Hi guys,
I need some help with searching objects in graphql.
Background:
Using weaviate in RAG context to get the legal doc elements to feed to answering model (openai)
The query contains the question and 0-x “precisions” to help target the element, the idea of having “precisions” is to allow users move the targeted vector cetroid by adding some keywords/phrases to their question (show weaviate how the text might look like in DB)
Query example:
{
Get {
Element(
nearText: {
concepts: ["Does the contract specify the duration?"],
moveTo: {
concepts: ["The present contract has a duration of", "This agreement is signed for ... years"],
force: 0.63
},
certainty: 0.689
},
where: {
path: ["document"],
operator: Equal,
valueText: "abcde-12345"
},
autocut: 3,
limit: 15,
) {
content,
title,
name,
outline,
path,
parentPath,
parentName,
document,
order,
type,
_additional {
id,
certainty
}
}
}
}
The problem
- At about 5% of the cases I have SSL errors vectorizing the concepts of this query, so even if I implemented the retry strategy to get the result anyway (3 attempts max to get it done) - it still adds some extra time which I would love to eliminate.
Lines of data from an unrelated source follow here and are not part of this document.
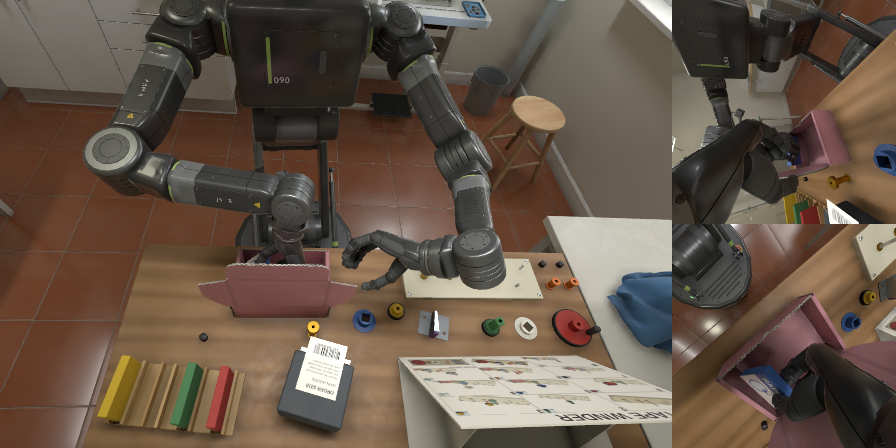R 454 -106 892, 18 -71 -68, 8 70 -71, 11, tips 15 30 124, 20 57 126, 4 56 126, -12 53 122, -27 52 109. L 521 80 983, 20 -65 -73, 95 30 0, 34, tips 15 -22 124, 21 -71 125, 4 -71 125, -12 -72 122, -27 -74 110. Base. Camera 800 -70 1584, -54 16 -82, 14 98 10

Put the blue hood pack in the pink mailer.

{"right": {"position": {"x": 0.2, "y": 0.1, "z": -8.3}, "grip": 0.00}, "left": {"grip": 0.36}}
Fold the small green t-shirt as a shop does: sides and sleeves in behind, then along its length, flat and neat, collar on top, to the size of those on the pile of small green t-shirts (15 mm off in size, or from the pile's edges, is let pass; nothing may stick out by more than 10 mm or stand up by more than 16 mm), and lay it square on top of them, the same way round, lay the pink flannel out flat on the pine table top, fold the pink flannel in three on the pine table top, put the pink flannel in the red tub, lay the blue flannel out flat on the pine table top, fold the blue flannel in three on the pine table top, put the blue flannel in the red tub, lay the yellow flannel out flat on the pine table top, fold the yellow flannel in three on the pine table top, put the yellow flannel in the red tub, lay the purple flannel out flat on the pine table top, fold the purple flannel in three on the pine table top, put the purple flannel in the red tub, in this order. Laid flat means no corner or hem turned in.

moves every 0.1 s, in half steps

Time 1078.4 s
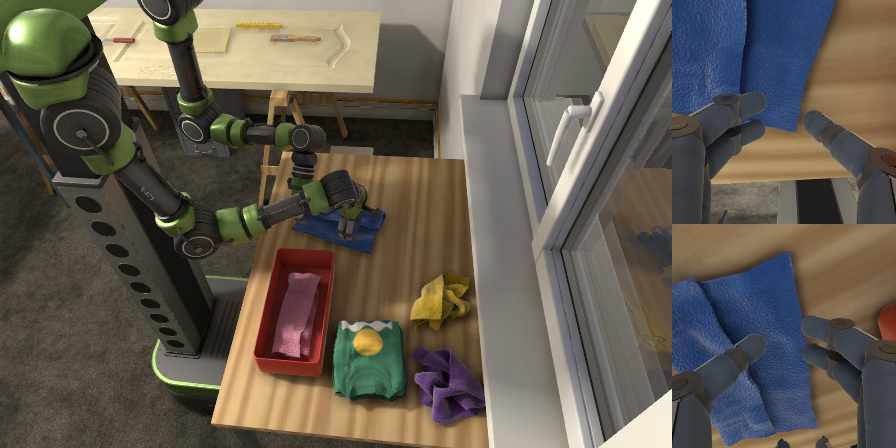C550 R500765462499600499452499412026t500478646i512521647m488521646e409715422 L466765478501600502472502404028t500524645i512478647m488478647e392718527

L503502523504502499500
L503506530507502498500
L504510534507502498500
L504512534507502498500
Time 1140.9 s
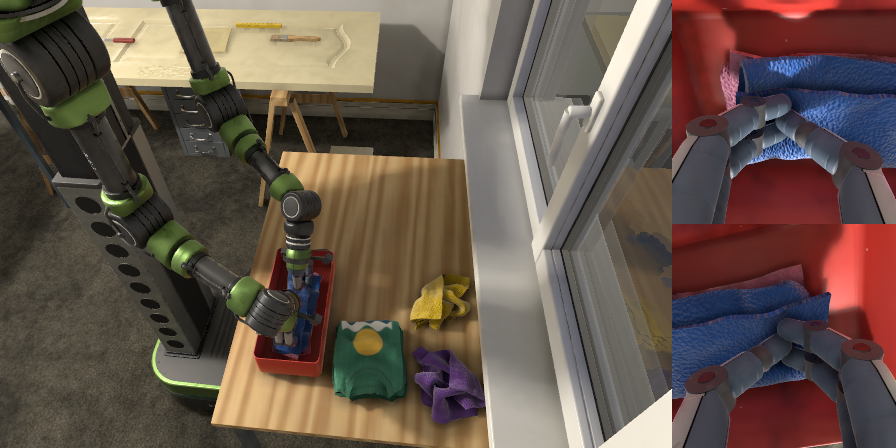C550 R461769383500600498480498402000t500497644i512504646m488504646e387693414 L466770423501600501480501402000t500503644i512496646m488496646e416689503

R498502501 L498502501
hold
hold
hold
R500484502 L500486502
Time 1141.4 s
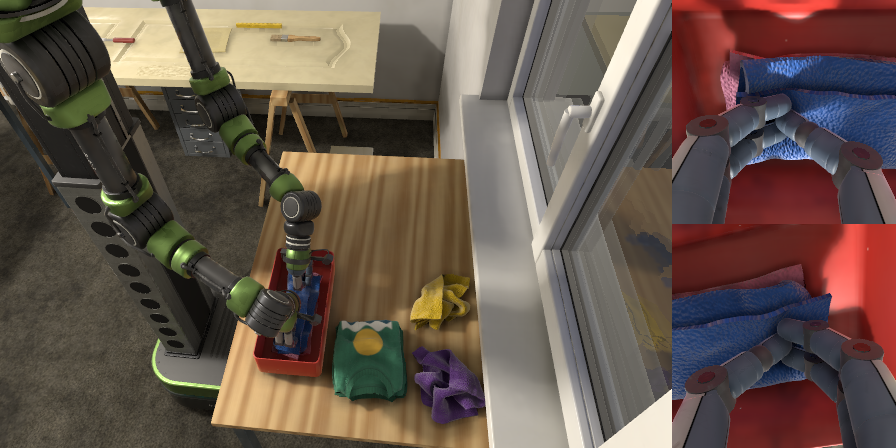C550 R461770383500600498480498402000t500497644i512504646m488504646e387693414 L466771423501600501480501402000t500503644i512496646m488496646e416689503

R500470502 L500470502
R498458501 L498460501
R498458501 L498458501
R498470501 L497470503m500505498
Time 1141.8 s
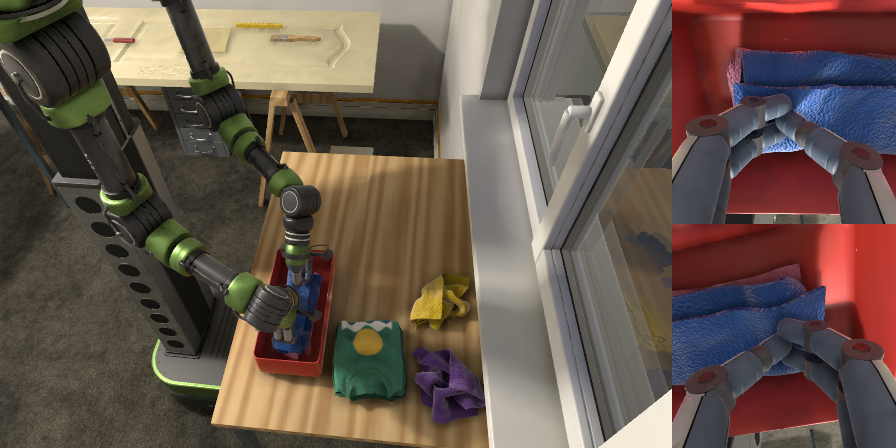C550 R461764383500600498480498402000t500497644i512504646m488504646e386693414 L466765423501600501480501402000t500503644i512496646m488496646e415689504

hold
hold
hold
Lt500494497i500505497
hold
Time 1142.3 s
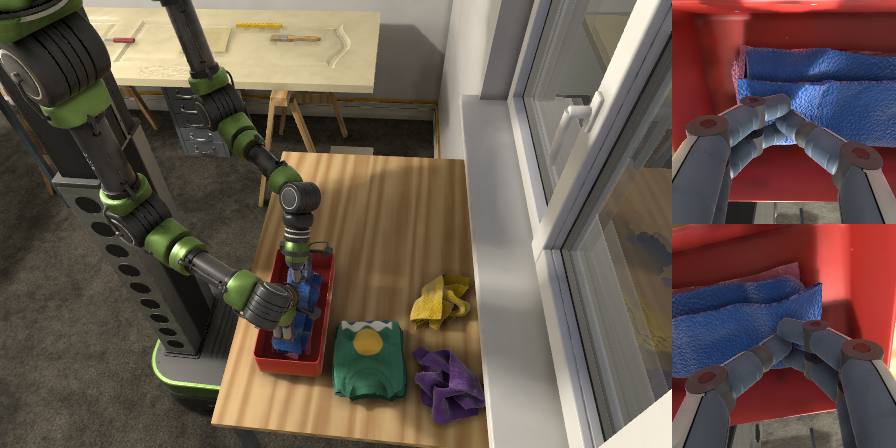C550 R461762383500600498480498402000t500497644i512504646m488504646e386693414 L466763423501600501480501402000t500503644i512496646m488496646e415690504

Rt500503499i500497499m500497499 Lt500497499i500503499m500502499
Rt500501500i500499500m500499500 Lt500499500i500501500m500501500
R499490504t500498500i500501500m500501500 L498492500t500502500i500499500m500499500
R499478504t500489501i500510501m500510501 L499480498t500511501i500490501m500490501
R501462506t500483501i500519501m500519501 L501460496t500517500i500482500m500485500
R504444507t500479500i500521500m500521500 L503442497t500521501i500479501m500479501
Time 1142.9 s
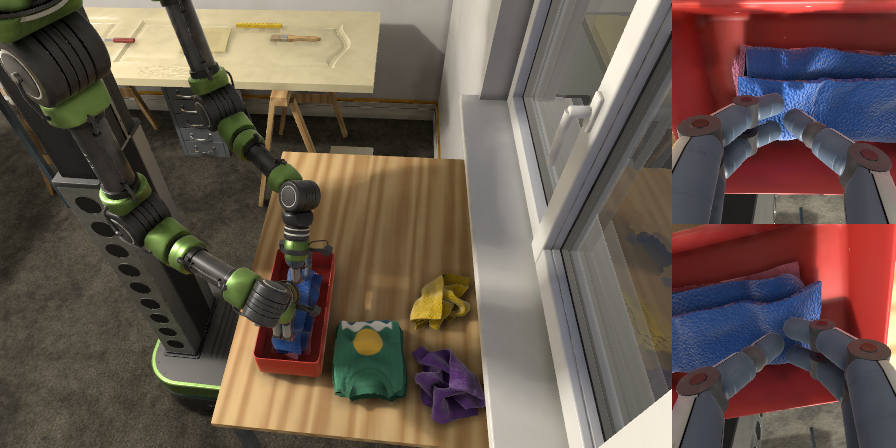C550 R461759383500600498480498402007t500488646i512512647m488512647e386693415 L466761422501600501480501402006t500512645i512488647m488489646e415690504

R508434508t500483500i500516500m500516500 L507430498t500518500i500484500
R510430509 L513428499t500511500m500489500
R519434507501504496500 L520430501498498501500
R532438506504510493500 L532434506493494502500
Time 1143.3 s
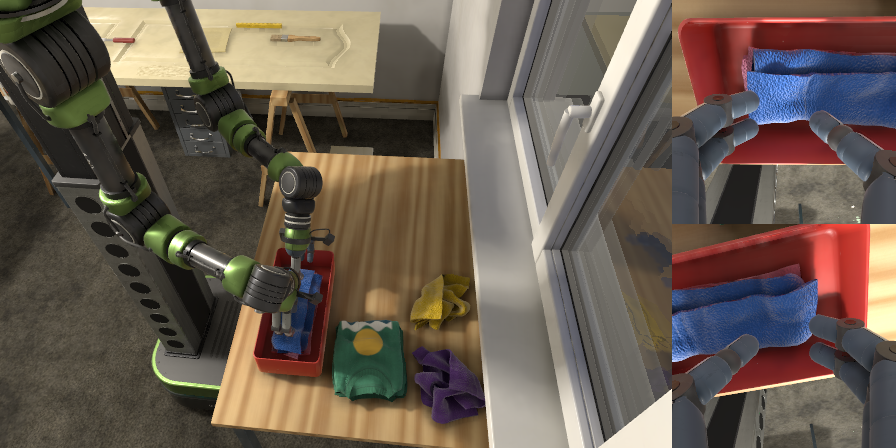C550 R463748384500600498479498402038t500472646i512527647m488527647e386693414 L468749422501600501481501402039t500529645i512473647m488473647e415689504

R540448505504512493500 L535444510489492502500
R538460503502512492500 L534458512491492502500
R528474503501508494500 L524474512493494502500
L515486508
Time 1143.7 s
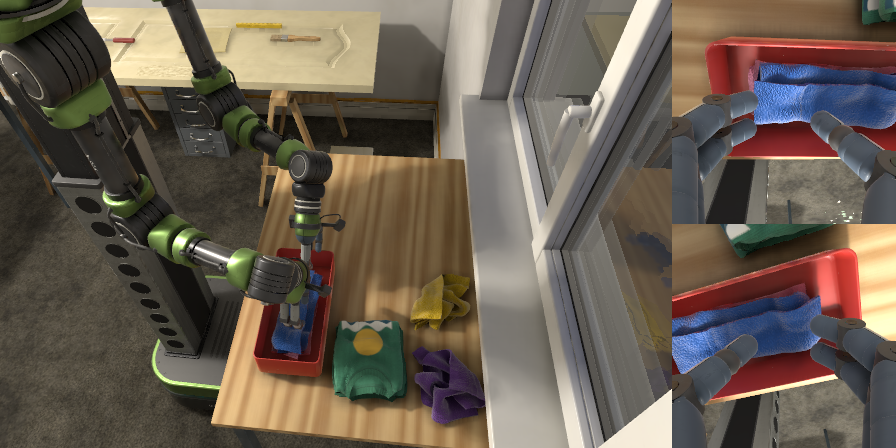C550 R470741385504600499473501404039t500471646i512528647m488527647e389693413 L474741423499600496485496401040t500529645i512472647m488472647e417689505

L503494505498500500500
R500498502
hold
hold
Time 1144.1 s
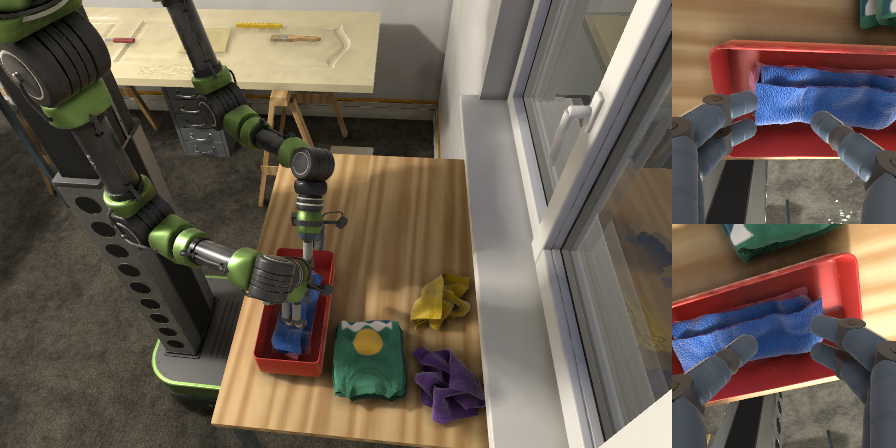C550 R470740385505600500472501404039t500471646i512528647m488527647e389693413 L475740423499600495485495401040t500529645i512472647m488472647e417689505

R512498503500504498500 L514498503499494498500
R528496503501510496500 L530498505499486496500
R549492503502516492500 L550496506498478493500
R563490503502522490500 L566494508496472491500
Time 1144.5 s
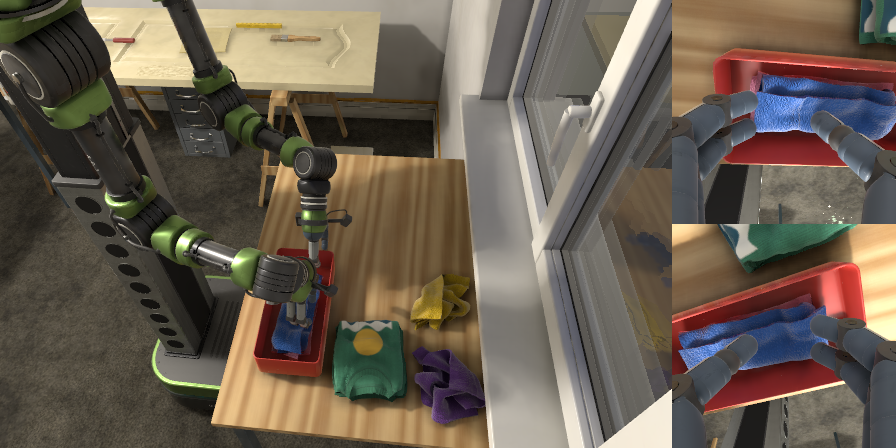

Here are details about the errors I have: Random SSL/TLS Errors while vectorizing strings inside docker container
- I’m not sure how the weaviate handles the vectors of concepts in the background, especially if they are stored for a long period in cache. But as my concepts(strings) are pretty much the same (up to 1k of various strings for now, but may grow to about 100k later on), I’d like to be sure not to vectorize them again and again.
What I tried
I added another class to the instance schema: Vector with simply one property: value, containing the text of the string, hoping I can reuse the stored vectors in the query for document elements.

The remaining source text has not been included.